"Mama, du sitzt auf meiner Freundin!“ Der Platz neben Ihrem Kind ist besetzt – aber auf der Bank sitzt niemand? So weit, so unspektakulär. Viele Kinder haben Fantasiefreunde. Trotzdem wirkt der erdachte Spielgefährte auf Erwachsene oft einschüchternd. Denn imaginäre Wesen sind normalerweise der Stoff, aus dem Gruselfilme sind. Das kommt nicht von ungefähr.

Fördert Kreativität

Fantasiefreunde hatten lange Zeit einen schlechten Ruf, wie Kinderpsychologin Simone Breitenfeld erklärt: „Früher ging man davon aus, dass Fantasiefreunde möglicherweise zu Persönlichkeitsstörungen führen könnten.“ Dieser Glaube stammt aus einer Zeit, in der man sich kaum mit der kindlichen Psyche beschäftigt hat. Doch heute weiß man: Erdachte Freunde bei Kindern sind keineswegs etwas Schlechtes. Sogar das Gegenteil ist der Fall. Einerseits ist das „so tun als ob“ ein wichtiger Teil des kindlichen Spiels. Dadurch wird die Fantasietätigkeit angeregt und Kinder zum Geschichten erzählen beflügelt. Im Kindergartenalter – auch Alter des „magischen Denkens“ genannt – machen Kinder große Fortschritte. Sie begreifen, dass sie mit der Kraft ihrer Gedanken quasi alles erschaffen können.

Beschützer, Komplitze, Tröster

Andererseits leisten Fantasiefreunde wichtigen Beistand, etwa in sogenannten Übergangssituationen. Die da wären? Zum Beispiel Probleme im Kindergarten, Streitereien zwischen den Eltern oder ein neues Geschwisterkind, das viel Aufmerksamkeit auf sich zieht.

Der erdachte Gefährte kann verschiedene Rollen einnehmen – etwa zum Beschützer, Komplizen oder Tröster werden. Simone Breitenfeld wertet das als „eine positive Stärkung.“ Denn Kinder müssen erst lernen, wie man Gefühle reguliert. Sprich: Impulse wahrnimmt, verbalisiert und damit umgeht. „Mit Hilfe eines Fantasiefreundes versuchen viele Kinder einfach die eigenen Ängste, Fragen und Gedanken auszudrücken“, sagt die Expertin. Der Gefährte wird zur Bewältigungshilfe. Kein Grund zur Beunruhigung: „Es ist erfreulich, wenn Kinder Strategien entwickeln, um mit schwierigen Situationen umzugehen.“ Das Kind wisse sich selbst zu helfen und entwickle „Stärke und Kompetenz“.

Das Kind ernst nehmen

Als Elternteil lohnt es sich in jedem Fall genau hinzuhören.

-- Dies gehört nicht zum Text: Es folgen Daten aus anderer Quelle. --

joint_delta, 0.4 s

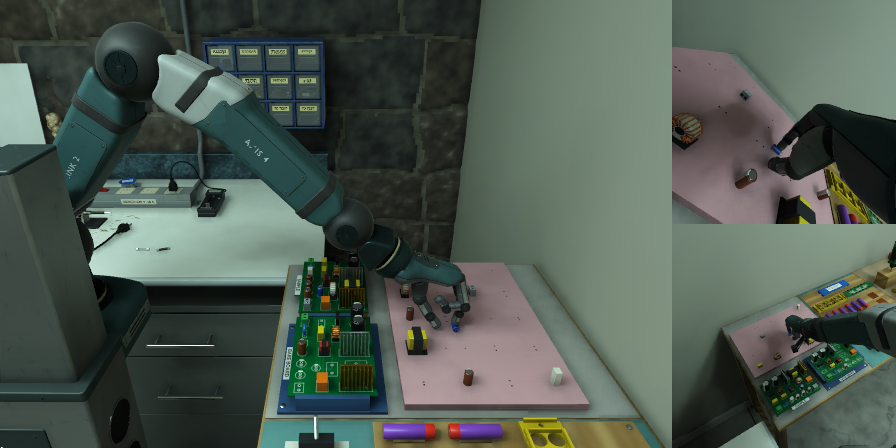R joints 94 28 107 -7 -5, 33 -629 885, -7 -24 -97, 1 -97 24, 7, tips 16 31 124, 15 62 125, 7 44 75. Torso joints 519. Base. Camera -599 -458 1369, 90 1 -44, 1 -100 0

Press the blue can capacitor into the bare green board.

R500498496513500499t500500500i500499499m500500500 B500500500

Stellvertretend für die eigenen Gefühle wird in solchen Fällen gerne die vermeintliche Befindlichkeit des Fantasiewesens vorgeschoben („Bitte lass das Licht an, meine Freundin fürchtet sich!“). Wie Erwachsene in solchen Situationen am besten reagieren? „Als Elternteil könne man etwa mit einer Gegenfrage (‘Warum hat deine Freundin Angst im Dunken?’) antworten.“ Beide Seiten profitieren von diesem Vorgehen. Aber nur dann, wenn man so authentisch wie möglich auf das Kind eingeht. Die Expertin rät davon ab, die Vorstellung des Kindes gewaltsam zu zerstören:„ Bevor man die Gedanken des Kindes als Unfug abtut, sollte man sich nicht in das Rollenspiel einmischen und dem Kind Zeit geben, sich selbst zu regulieren. Ansonsten signalisiere man dem Kind, dass man es nicht ernst nimmt und verstärkt im schlimmsten Fall das Problem.Wann besteht Handlungsbedarf? „Wenn Kinder in ein Alter kommen, in dem sie zwischen Traum und Realität unterscheiden können – das fängt ungefähr im Alter ab acht Jahren an“, so die Expertin. Ein Fantasiefreund in diesem Alter müsse aber nicht heißen, dass gleich eine Störung vorliegt. Es gilt zu hinterfragen, „ob es einen Punkt gibt, über den das Kind gerade nicht drüber kann.“ Dabei könne der Besuch bei einem Kinderpsychologen helfen.